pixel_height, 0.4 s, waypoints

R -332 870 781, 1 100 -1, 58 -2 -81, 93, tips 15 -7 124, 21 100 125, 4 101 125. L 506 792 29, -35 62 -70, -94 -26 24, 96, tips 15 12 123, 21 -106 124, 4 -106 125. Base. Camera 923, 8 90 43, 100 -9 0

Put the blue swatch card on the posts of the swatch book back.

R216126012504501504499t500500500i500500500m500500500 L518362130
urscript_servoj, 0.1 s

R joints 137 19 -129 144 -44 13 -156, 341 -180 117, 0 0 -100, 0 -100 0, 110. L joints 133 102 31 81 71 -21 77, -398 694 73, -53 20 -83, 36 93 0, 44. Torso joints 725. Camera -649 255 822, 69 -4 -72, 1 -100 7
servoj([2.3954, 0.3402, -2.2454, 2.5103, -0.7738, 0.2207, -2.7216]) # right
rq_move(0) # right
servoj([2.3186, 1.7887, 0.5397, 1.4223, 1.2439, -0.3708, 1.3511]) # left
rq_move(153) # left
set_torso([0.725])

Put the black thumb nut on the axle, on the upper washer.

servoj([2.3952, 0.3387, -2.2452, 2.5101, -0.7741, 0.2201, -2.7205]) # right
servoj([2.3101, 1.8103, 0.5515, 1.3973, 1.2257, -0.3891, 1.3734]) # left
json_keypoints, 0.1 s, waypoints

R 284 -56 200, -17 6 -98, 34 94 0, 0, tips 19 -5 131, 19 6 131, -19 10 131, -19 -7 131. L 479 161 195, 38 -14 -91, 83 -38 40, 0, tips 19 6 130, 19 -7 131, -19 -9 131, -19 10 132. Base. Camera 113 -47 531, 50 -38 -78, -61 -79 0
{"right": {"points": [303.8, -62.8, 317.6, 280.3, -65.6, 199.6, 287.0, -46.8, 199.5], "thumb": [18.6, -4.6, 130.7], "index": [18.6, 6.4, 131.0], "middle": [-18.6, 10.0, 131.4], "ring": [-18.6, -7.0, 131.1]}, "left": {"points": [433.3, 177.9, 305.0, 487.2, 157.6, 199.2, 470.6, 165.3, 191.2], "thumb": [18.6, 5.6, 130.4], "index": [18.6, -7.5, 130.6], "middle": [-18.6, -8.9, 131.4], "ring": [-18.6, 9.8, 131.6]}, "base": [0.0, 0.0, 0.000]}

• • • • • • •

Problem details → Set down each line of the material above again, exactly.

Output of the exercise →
pixel_height, 0.4 s, waypoints

R -332 870 781, 1 100 -1, 58 -2 -81, 93, tips 15 -7 124, 21 100 125, 4 101 125. L 506 792 29, -35 62 -70, -94 -26 24, 96, tips 15 12 123, 21 -106 124, 4 -106 125. Base. Camera 923, 8 90 43, 100 -9 0

Put the blue swatch card on the posts of the swatch book back.

R216126012504501504499t500500500i500500500m500500500 L518362130
urscript_servoj, 0.1 s

R joints 137 19 -129 144 -44 13 -156, 341 -180 117, 0 0 -100, 0 -100 0, 110. L joints 133 102 31 81 71 -21 77, -398 694 73, -53 20 -83, 36 93 0, 44. Torso joints 725. Camera -649 255 822, 69 -4 -72, 1 -100 7
servoj([2.3954, 0.3402, -2.2454, 2.5103, -0.7738, 0.2207, -2.7216]) # right
rq_move(0) # right
servoj([2.3186, 1.7887, 0.5397, 1.4223, 1.2439, -0.3708, 1.3511]) # left
rq_move(153) # left
set_torso([0.725])

Put the black thumb nut on the axle, on the upper washer.

servoj([2.3952, 0.3387, -2.2452, 2.5101, -0.7741, 0.2201, -2.7205]) # right
servoj([2.3101, 1.8103, 0.5515, 1.3973, 1.2257, -0.3891, 1.3734]) # left
json_keypoints, 0.1 s, waypoints

R 284 -56 200, -17 6 -98, 34 94 0, 0, tips 19 -5 131, 19 6 131, -19 10 131, -19 -7 131. L 479 161 195, 38 -14 -91, 83 -38 40, 0, tips 19 6 130, 19 -7 131, -19 -9 131, -19 10 132. Base. Camera 113 -47 531, 50 -38 -78, -61 -79 0
{"right": {"points": [303.8, -62.8, 317.6, 280.3, -65.6, 199.6, 287.0, -46.8, 199.5], "thumb": [18.6, -4.6, 130.7], "index": [18.6, 6.4, 131.0], "middle": [-18.6, 10.0, 131.4], "ring": [-18.6, -7.0, 131.1]}, "left": {"points": [433.3, 177.9, 305.0, 487.2, 157.6, 199.2, 470.6, 165.3, 191.2], "thumb": [18.6, 5.6, 130.4], "index": [18.6, -7.5, 130.6], "middle": [-18.6, -8.9, 131.4], "ring": [-18.6, 9.8, 131.6]}, "base": [0.0, 0.0, 0.000]}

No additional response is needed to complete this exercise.